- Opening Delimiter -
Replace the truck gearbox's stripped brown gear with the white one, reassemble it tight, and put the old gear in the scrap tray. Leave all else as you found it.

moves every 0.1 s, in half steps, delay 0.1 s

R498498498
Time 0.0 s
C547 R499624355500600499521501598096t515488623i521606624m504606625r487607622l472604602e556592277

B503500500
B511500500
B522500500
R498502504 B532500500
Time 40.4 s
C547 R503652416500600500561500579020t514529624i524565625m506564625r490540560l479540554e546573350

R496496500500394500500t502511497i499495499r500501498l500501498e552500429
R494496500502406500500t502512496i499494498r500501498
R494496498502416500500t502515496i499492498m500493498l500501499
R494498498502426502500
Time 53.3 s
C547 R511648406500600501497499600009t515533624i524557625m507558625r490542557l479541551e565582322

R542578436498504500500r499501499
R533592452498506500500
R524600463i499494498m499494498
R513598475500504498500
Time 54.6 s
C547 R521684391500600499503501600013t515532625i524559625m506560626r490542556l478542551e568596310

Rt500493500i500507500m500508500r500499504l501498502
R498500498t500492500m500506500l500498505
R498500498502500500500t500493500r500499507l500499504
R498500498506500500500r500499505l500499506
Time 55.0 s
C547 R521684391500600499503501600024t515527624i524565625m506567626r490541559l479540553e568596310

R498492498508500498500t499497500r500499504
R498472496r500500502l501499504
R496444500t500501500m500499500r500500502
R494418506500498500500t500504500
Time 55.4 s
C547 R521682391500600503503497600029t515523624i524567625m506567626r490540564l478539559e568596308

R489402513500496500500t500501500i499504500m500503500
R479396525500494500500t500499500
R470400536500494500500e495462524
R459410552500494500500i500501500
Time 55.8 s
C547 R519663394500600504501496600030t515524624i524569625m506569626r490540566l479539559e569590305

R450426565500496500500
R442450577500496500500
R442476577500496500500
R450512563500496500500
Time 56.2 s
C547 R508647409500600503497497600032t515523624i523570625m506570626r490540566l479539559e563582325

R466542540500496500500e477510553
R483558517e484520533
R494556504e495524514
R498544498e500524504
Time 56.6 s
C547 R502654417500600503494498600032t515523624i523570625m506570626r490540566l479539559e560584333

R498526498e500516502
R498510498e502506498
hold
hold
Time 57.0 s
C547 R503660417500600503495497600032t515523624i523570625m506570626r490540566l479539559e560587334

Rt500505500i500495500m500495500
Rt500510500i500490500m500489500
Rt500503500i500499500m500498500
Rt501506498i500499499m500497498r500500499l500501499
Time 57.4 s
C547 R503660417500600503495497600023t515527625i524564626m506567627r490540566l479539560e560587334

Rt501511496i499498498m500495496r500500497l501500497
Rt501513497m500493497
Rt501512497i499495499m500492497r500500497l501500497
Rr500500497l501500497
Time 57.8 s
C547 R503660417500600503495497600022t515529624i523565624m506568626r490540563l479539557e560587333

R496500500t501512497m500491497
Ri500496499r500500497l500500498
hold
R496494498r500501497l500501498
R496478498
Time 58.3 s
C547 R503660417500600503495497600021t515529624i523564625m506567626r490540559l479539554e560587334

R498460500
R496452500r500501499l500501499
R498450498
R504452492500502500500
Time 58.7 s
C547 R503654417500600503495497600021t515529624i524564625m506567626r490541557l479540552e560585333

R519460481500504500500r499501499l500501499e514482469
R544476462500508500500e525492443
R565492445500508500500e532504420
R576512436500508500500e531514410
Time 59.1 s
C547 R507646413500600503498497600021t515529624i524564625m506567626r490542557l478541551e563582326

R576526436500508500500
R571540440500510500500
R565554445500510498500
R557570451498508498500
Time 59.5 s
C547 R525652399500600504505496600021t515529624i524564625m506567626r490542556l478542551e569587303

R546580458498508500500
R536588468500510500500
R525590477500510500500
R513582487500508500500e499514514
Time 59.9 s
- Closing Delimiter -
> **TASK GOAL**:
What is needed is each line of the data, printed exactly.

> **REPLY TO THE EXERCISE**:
Replace the truck gearbox's stripped brown gear with the white one, reassemble it tight, and put the old gear in the scrap tray. Leave all else as you found it.

moves every 0.1 s, in half steps, delay 0.1 s

R498498498
Time 0.0 s
C547 R499624355500600499521501598096t515488623i521606624m504606625r487607622l472604602e556592277

B503500500
B511500500
B522500500
R498502504 B532500500
Time 40.4 s
C547 R503652416500600500561500579020t514529624i524565625m506564625r490540560l479540554e546573350

R496496500500394500500t502511497i499495499r500501498l500501498e552500429
R494496500502406500500t502512496i499494498r500501498
R494496498502416500500t502515496i499492498m500493498l500501499
R494498498502426502500
Time 53.3 s
C547 R511648406500600501497499600009t515533624i524557625m507558625r490542557l479541551e565582322

R542578436498504500500r499501499
R533592452498506500500
R524600463i499494498m499494498
R513598475500504498500
Time 54.6 s
C547 R521684391500600499503501600013t515532625i524559625m506560626r490542556l478542551e568596310

Rt500493500i500507500m500508500r500499504l501498502
R498500498t500492500m500506500l500498505
R498500498502500500500t500493500r500499507l500499504
R498500498506500500500r500499505l500499506
Time 55.0 s
C547 R521684391500600499503501600024t515527624i524565625m506567626r490541559l479540553e568596310

R498492498508500498500t499497500r500499504
R498472496r500500502l501499504
R496444500t500501500m500499500r500500502
R494418506500498500500t500504500
Time 55.4 s
C547 R521682391500600503503497600029t515523624i524567625m506567626r490540564l478539559e568596308

R489402513500496500500t500501500i499504500m500503500
R479396525500494500500t500499500
R470400536500494500500e495462524
R459410552500494500500i500501500
Time 55.8 s
C547 R519663394500600504501496600030t515524624i524569625m506569626r490540566l479539559e569590305

R450426565500496500500
R442450577500496500500
R442476577500496500500
R450512563500496500500
Time 56.2 s
C547 R508647409500600503497497600032t515523624i523570625m506570626r490540566l479539559e563582325

R466542540500496500500e477510553
R483558517e484520533
R494556504e495524514
R498544498e500524504
Time 56.6 s
C547 R502654417500600503494498600032t515523624i523570625m506570626r490540566l479539559e560584333

R498526498e500516502
R498510498e502506498
hold
hold
Time 57.0 s
C547 R503660417500600503495497600032t515523624i523570625m506570626r490540566l479539559e560587334

Rt500505500i500495500m500495500
Rt500510500i500490500m500489500
Rt500503500i500499500m500498500
Rt501506498i500499499m500497498r500500499l500501499
Time 57.4 s
C547 R503660417500600503495497600023t515527625i524564626m506567627r490540566l479539560e560587334

Rt501511496i499498498m500495496r500500497l501500497
Rt501513497m500493497
Rt501512497i499495499m500492497r500500497l501500497
Rr500500497l501500497
Time 57.8 s
C547 R503660417500600503495497600022t515529624i523565624m506568626r490540563l479539557e560587333

R496500500t501512497m500491497
Ri500496499r500500497l500500498
hold
R496494498r500501497l500501498
R496478498
Time 58.3 s
C547 R503660417500600503495497600021t515529624i523564625m506567626r490540559l479539554e560587334

R498460500
R496452500r500501499l500501499
R498450498
R504452492500502500500
Time 58.7 s
C547 R503654417500600503495497600021t515529624i524564625m506567626r490541557l479540552e560585333

R519460481500504500500r499501499l500501499e514482469
R544476462500508500500e525492443
R565492445500508500500e532504420
R576512436500508500500e531514410
Time 59.1 s
C547 R507646413500600503498497600021t515529624i524564625m506567626r490542557l478541551e563582326

R576526436500508500500
R571540440500510500500
R565554445500510498500
R557570451498508498500
Time 59.5 s
C547 R525652399500600504505496600021t515529624i524564625m506567626r490542556l478542551e569587303

R546580458498508500500
R536588468500510500500
R525590477500510500500
R513582487500508500500e499514514
Time 59.9 s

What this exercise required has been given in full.